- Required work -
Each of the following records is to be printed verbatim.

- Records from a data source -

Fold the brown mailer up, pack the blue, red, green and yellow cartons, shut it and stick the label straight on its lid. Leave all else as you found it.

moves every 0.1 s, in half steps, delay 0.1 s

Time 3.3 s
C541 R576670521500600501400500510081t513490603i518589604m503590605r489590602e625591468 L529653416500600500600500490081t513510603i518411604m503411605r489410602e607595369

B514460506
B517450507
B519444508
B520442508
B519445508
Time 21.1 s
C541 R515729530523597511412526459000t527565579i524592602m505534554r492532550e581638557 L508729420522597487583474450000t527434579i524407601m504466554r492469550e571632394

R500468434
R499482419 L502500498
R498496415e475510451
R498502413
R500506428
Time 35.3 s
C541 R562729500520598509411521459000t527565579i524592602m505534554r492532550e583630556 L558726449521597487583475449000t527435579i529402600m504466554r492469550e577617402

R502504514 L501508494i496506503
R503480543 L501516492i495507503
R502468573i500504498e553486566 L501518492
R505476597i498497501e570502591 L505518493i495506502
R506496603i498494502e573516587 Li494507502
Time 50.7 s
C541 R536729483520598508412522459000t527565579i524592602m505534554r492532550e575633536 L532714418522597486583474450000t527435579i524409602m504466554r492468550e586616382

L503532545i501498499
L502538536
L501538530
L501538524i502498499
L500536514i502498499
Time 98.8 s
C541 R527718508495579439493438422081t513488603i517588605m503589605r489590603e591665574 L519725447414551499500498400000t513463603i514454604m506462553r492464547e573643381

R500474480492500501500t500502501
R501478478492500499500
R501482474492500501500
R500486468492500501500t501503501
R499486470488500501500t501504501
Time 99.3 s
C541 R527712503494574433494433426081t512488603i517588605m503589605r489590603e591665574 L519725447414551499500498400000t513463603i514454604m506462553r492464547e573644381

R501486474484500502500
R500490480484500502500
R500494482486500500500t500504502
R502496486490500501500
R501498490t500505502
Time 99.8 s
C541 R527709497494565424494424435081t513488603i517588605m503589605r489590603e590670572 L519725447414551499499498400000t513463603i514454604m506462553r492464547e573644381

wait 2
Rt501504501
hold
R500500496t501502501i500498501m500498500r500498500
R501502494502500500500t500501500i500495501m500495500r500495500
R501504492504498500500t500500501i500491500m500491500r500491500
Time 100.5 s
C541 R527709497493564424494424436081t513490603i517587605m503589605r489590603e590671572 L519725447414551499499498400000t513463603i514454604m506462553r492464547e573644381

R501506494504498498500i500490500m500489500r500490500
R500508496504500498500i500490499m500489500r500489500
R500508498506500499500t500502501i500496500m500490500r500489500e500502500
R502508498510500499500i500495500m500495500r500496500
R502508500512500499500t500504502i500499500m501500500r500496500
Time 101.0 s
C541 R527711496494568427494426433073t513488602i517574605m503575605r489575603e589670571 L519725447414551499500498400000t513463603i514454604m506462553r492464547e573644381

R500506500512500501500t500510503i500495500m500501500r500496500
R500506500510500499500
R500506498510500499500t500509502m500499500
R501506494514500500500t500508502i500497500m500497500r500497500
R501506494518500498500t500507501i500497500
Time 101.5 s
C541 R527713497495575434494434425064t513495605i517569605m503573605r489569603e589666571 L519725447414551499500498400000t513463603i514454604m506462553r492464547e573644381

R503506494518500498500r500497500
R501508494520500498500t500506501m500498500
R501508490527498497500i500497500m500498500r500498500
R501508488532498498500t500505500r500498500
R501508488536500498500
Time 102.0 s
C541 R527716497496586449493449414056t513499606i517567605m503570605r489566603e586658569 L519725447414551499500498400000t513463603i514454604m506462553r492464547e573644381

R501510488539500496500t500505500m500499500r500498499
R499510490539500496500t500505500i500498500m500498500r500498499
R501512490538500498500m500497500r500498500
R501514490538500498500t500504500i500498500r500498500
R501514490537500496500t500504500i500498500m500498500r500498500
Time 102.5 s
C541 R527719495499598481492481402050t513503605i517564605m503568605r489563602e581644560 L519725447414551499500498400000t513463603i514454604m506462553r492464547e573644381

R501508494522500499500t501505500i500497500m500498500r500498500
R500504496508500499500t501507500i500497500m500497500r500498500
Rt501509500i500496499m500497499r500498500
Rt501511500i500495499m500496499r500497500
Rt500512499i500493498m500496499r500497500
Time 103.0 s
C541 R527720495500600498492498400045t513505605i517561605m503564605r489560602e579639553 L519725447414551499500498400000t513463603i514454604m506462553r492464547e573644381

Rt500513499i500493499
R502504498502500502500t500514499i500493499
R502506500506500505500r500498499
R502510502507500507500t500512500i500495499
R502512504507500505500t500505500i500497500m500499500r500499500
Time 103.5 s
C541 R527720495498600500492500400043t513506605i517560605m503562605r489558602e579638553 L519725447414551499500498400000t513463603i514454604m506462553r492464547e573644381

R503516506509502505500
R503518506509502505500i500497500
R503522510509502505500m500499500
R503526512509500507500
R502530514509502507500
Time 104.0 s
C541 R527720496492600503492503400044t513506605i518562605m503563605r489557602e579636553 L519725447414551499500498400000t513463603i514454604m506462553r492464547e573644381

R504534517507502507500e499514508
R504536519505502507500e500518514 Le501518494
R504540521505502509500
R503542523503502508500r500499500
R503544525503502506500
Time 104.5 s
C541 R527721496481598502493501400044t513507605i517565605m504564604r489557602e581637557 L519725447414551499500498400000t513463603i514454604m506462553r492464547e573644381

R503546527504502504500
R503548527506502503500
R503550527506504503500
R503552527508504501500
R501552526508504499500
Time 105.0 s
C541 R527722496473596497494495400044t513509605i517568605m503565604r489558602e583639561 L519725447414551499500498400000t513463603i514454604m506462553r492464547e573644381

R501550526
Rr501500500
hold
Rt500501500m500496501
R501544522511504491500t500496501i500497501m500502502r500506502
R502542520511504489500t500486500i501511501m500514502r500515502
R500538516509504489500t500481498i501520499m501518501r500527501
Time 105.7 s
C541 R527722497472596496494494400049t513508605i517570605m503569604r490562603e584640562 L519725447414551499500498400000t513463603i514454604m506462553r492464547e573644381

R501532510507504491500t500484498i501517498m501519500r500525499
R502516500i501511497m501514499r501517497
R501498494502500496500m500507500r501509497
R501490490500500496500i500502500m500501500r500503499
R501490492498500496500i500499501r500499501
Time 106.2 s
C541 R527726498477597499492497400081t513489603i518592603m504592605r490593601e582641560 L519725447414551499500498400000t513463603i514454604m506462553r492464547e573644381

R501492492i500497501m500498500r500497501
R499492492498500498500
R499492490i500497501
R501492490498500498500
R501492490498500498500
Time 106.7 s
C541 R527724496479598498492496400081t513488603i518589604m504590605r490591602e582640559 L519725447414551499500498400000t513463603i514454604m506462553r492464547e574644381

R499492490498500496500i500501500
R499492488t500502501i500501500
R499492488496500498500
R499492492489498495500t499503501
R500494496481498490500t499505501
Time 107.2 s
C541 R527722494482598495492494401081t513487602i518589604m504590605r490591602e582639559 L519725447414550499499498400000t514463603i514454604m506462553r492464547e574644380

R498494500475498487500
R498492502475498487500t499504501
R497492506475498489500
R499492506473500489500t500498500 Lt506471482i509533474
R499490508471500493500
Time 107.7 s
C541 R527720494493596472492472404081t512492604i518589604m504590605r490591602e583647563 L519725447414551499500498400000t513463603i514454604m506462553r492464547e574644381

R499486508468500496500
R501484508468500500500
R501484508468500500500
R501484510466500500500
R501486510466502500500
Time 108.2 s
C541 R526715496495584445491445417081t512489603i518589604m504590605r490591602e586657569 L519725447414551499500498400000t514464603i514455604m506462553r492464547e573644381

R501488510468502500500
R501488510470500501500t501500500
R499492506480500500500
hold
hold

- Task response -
Fold the brown mailer up, pack the blue, red, green and yellow cartons, shut it and stick the label straight on its lid. Leave all else as you found it.

moves every 0.1 s, in half steps, delay 0.1 s

Time 3.3 s
C541 R576670521500600501400500510081t513490603i518589604m503590605r489590602e625591468 L529653416500600500600500490081t513510603i518411604m503411605r489410602e607595369

B514460506
B517450507
B519444508
B520442508
B519445508
Time 21.1 s
C541 R515729530523597511412526459000t527565579i524592602m505534554r492532550e581638557 L508729420522597487583474450000t527434579i524407601m504466554r492469550e571632394

R500468434
R499482419 L502500498
R498496415e475510451
R498502413
R500506428
Time 35.3 s
C541 R562729500520598509411521459000t527565579i524592602m505534554r492532550e583630556 L558726449521597487583475449000t527435579i529402600m504466554r492469550e577617402

R502504514 L501508494i496506503
R503480543 L501516492i495507503
R502468573i500504498e553486566 L501518492
R505476597i498497501e570502591 L505518493i495506502
R506496603i498494502e573516587 Li494507502
Time 50.7 s
C541 R536729483520598508412522459000t527565579i524592602m505534554r492532550e575633536 L532714418522597486583474450000t527435579i524409602m504466554r492468550e586616382

L503532545i501498499
L502538536
L501538530
L501538524i502498499
L500536514i502498499
Time 98.8 s
C541 R527718508495579439493438422081t513488603i517588605m503589605r489590603e591665574 L519725447414551499500498400000t513463603i514454604m506462553r492464547e573643381

R500474480492500501500t500502501
R501478478492500499500
R501482474492500501500
R500486468492500501500t501503501
R499486470488500501500t501504501
Time 99.3 s
C541 R527712503494574433494433426081t512488603i517588605m503589605r489590603e591665574 L519725447414551499500498400000t513463603i514454604m506462553r492464547e573644381

R501486474484500502500
R500490480484500502500
R500494482486500500500t500504502
R502496486490500501500
R501498490t500505502
Time 99.8 s
C541 R527709497494565424494424435081t513488603i517588605m503589605r489590603e590670572 L519725447414551499499498400000t513463603i514454604m506462553r492464547e573644381

wait 2
Rt501504501
hold
R500500496t501502501i500498501m500498500r500498500
R501502494502500500500t500501500i500495501m500495500r500495500
R501504492504498500500t500500501i500491500m500491500r500491500
Time 100.5 s
C541 R527709497493564424494424436081t513490603i517587605m503589605r489590603e590671572 L519725447414551499499498400000t513463603i514454604m506462553r492464547e573644381

R501506494504498498500i500490500m500489500r500490500
R500508496504500498500i500490499m500489500r500489500
R500508498506500499500t500502501i500496500m500490500r500489500e500502500
R502508498510500499500i500495500m500495500r500496500
R502508500512500499500t500504502i500499500m501500500r500496500
Time 101.0 s
C541 R527711496494568427494426433073t513488602i517574605m503575605r489575603e589670571 L519725447414551499500498400000t513463603i514454604m506462553r492464547e573644381

R500506500512500501500t500510503i500495500m500501500r500496500
R500506500510500499500
R500506498510500499500t500509502m500499500
R501506494514500500500t500508502i500497500m500497500r500497500
R501506494518500498500t500507501i500497500
Time 101.5 s
C541 R527713497495575434494434425064t513495605i517569605m503573605r489569603e589666571 L519725447414551499500498400000t513463603i514454604m506462553r492464547e573644381

R503506494518500498500r500497500
R501508494520500498500t500506501m500498500
R501508490527498497500i500497500m500498500r500498500
R501508488532498498500t500505500r500498500
R501508488536500498500
Time 102.0 s
C541 R527716497496586449493449414056t513499606i517567605m503570605r489566603e586658569 L519725447414551499500498400000t513463603i514454604m506462553r492464547e573644381

R501510488539500496500t500505500m500499500r500498499
R499510490539500496500t500505500i500498500m500498500r500498499
R501512490538500498500m500497500r500498500
R501514490538500498500t500504500i500498500r500498500
R501514490537500496500t500504500i500498500m500498500r500498500
Time 102.5 s
C541 R527719495499598481492481402050t513503605i517564605m503568605r489563602e581644560 L519725447414551499500498400000t513463603i514454604m506462553r492464547e573644381

R501508494522500499500t501505500i500497500m500498500r500498500
R500504496508500499500t501507500i500497500m500497500r500498500
Rt501509500i500496499m500497499r500498500
Rt501511500i500495499m500496499r500497500
Rt500512499i500493498m500496499r500497500
Time 103.0 s
C541 R527720495500600498492498400045t513505605i517561605m503564605r489560602e579639553 L519725447414551499500498400000t513463603i514454604m506462553r492464547e573644381

Rt500513499i500493499
R502504498502500502500t500514499i500493499
R502506500506500505500r500498499
R502510502507500507500t500512500i500495499
R502512504507500505500t500505500i500497500m500499500r500499500
Time 103.5 s
C541 R527720495498600500492500400043t513506605i517560605m503562605r489558602e579638553 L519725447414551499500498400000t513463603i514454604m506462553r492464547e573644381

R503516506509502505500
R503518506509502505500i500497500
R503522510509502505500m500499500
R503526512509500507500
R502530514509502507500
Time 104.0 s
C541 R527720496492600503492503400044t513506605i518562605m503563605r489557602e579636553 L519725447414551499500498400000t513463603i514454604m506462553r492464547e573644381

R504534517507502507500e499514508
R504536519505502507500e500518514 Le501518494
R504540521505502509500
R503542523503502508500r500499500
R503544525503502506500
Time 104.5 s
C541 R527721496481598502493501400044t513507605i517565605m504564604r489557602e581637557 L519725447414551499500498400000t513463603i514454604m506462553r492464547e573644381

R503546527504502504500
R503548527506502503500
R503550527506504503500
R503552527508504501500
R501552526508504499500
Time 105.0 s
C541 R527722496473596497494495400044t513509605i517568605m503565604r489558602e583639561 L519725447414551499500498400000t513463603i514454604m506462553r492464547e573644381

R501550526
Rr501500500
hold
Rt500501500m500496501
R501544522511504491500t500496501i500497501m500502502r500506502
R502542520511504489500t500486500i501511501m500514502r500515502
R500538516509504489500t500481498i501520499m501518501r500527501
Time 105.7 s
C541 R527722497472596496494494400049t513508605i517570605m503569604r490562603e584640562 L519725447414551499500498400000t513463603i514454604m506462553r492464547e573644381

R501532510507504491500t500484498i501517498m501519500r500525499
R502516500i501511497m501514499r501517497
R501498494502500496500m500507500r501509497
R501490490500500496500i500502500m500501500r500503499
R501490492498500496500i500499501r500499501
Time 106.2 s
C541 R527726498477597499492497400081t513489603i518592603m504592605r490593601e582641560 L519725447414551499500498400000t513463603i514454604m506462553r492464547e573644381

R501492492i500497501m500498500r500497501
R499492492498500498500
R499492490i500497501
R501492490498500498500
R501492490498500498500
Time 106.7 s
C541 R527724496479598498492496400081t513488603i518589604m504590605r490591602e582640559 L519725447414551499500498400000t513463603i514454604m506462553r492464547e574644381

R499492490498500496500i500501500
R499492488t500502501i500501500
R499492488496500498500
R499492492489498495500t499503501
R500494496481498490500t499505501
Time 107.2 s
C541 R527722494482598495492494401081t513487602i518589604m504590605r490591602e582639559 L519725447414550499499498400000t514463603i514454604m506462553r492464547e574644380

R498494500475498487500
R498492502475498487500t499504501
R497492506475498489500
R499492506473500489500t500498500 Lt506471482i509533474
R499490508471500493500
Time 107.7 s
C541 R527720494493596472492472404081t512492604i518589604m504590605r490591602e583647563 L519725447414551499500498400000t513463603i514454604m506462553r492464547e574644381

R499486508468500496500
R501484508468500500500
R501484508468500500500
R501484510466500500500
R501486510466502500500
Time 108.2 s
C541 R526715496495584445491445417081t512489603i518589604m504590605r490591602e586657569 L519725447414551499500498400000t514464603i514455604m506462553r492464547e573644381

R501488510468502500500
R501488510470500501500t501500500
R499492506480500500500
hold
hold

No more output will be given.